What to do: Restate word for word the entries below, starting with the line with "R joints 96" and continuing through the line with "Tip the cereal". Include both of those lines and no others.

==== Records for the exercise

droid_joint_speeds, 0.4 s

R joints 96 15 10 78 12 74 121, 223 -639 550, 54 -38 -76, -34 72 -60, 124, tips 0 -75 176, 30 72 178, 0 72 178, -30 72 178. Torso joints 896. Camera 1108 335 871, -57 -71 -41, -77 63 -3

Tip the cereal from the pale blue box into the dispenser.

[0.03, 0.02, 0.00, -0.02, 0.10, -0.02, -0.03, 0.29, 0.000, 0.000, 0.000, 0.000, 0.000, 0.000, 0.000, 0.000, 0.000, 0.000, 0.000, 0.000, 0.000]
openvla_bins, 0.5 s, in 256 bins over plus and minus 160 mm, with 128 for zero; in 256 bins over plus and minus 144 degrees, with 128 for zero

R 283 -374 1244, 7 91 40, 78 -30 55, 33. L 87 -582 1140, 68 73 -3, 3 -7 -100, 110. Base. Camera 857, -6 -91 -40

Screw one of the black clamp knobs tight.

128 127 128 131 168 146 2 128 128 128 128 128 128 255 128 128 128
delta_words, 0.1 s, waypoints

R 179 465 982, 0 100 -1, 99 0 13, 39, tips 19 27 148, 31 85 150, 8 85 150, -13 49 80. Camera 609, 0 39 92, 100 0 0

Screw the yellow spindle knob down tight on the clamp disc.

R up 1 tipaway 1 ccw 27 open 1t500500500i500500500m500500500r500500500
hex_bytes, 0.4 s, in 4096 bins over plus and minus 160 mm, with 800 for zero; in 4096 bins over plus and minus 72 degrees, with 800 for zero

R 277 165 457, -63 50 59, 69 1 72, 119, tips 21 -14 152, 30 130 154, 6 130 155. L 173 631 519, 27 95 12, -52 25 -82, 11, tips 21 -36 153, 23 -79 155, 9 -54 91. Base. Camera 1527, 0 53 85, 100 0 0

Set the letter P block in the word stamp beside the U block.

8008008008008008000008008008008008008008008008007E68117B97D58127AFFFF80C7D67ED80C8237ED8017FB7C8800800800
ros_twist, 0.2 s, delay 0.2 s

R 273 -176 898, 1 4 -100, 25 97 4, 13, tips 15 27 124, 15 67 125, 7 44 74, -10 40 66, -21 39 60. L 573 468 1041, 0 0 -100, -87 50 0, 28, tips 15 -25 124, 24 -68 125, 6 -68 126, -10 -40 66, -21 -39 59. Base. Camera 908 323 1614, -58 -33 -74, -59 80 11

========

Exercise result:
R joints 96 15 10 78 12 74 121, 223 -639 550, 54 -38 -76, -34 72 -60, 124, tips 0 -75 176, 30 72 178, 0 72 178, -30 72 178. Torso joints 896. Camera 1108 335 871, -57 -71 -41, -77 63 -3

Tip the cereal from the pale blue box into the dispenser.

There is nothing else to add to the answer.